Alloying of the Bronze Guard
Now that the blade is done, it is time to make a handle. It is an uncommon thing for a seax to have anything more than some sort of organic material for a handle. However, for this project I decided that I wanted to add some bronze to the mix.
There are many types of bronze. The one that I have most experience with is silicon bronze. This is made up of 95% copper and 5% silicon. One of the things that I enjoy about working with this material is that you are able to forge it hot, and weld it with modern TIG welding equipment.
This makes it extraordinarily easy to work with. However, for this project I wanted to use a more historically accurate material, so I decided to go with a tin bronze. Tin bronze can range from 10%-15% tin, commonly 12%-14%. For this project I decided to go with 12%, so that is what I made.
It is important to note that copper and tin have vastly different melting temperatures. Tin will melt at 450°F and copper melts around 2000°F. If you where to put both materials in a crucible and turn on your furnace, you would burn most of your tin before your copper began to melt. This means that the copper must be made molten before the tin is dropped in.
Also important at this point is to preheat the tin. If the tin is cold when it goes in it will form a layer of condensation when it hits the hot environment, and if that water gets into the molten copper you could have a steam explosion, which is no good for anyone. Once the tin is in the copper the alloying is quite quick. I had left it for one minute before pouring the bronze out into an ingot mold.
Once the bronze is in ingot form, I cold forged it down to the size that I had wanted for the spacer between the handle and blade. Then, using drills files and scrappers, I made a hole in the bronze so that the blade would slide in and nest nicely into the bronze. As a way to add a decorative element to the top the of bronze, and also help tighten up my fit up with the blade, I used a ball-peen hammer to add texture. Once this was fit up nicely, I used a chisel to put a decorative line around the top edge of the bolster.
Carving of the Handle
For the handle proper I used a piece of moose antler. Normally I would use high speed rotary tools to do my carving, but for this project I just used chisels and scribes. I laid out a grid so that the knot work would be even on both sides.
At this point I chiseled in my outline and then began to carve away the background. The most important thing in this it to have crisply defined lined, this being said I try to keep good hard corners to define my shapes.
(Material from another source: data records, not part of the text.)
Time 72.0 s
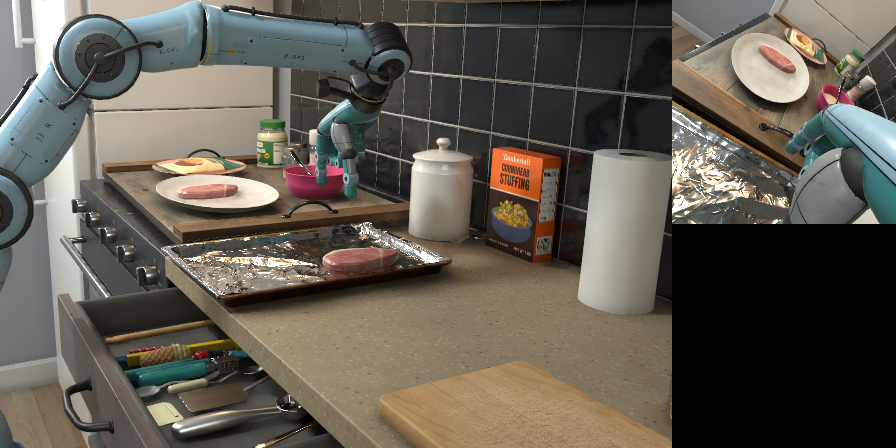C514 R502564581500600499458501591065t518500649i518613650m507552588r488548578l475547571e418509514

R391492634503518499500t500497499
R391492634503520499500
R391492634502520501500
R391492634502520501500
Once the carving is done the next step is drilling a hole and using scrappers and files to make sure the tang will fit into the handle, and that the bolster will fit nicely with the handle.
The Assembled Seax
The final step is to assemble handle onto the tang. Seax tangs are never found with any holes or notches cut into them, this leads to the conclusion that they were all glued together. In period this would have been done with hide glue, but since I didn’t have hide glue, the best option was to use 5 minute epoxy.
This project illustrated to me the efforts needed to create a blade with historically accurate materials. It was a very labor intensive project, even with the use of the modern tools I have at my disposal. Although it was time consuming and difficult, it is the thing that I would like to do again so that I can refine the process more and hopefully next time make a larger blade, with a more intricate pattern.
Hawkes, S.C. (1989). Weapons and Warfare in Anglo-Saxon England. Great Britain: Oxford University Committee of Archaeology.
Lang, J.R.S. (1984). The Craft of the Blacksmith. Symposium of the Comité pour la Sidérurgie Ancienne Belfast).
McGrath, J.N. (1973). A report on the Metallurgical Examination of 5 fragmentary Early Iron Age sword blades from Llyn Cerrig Bach. Journal of Arms and Armor Soc. 71.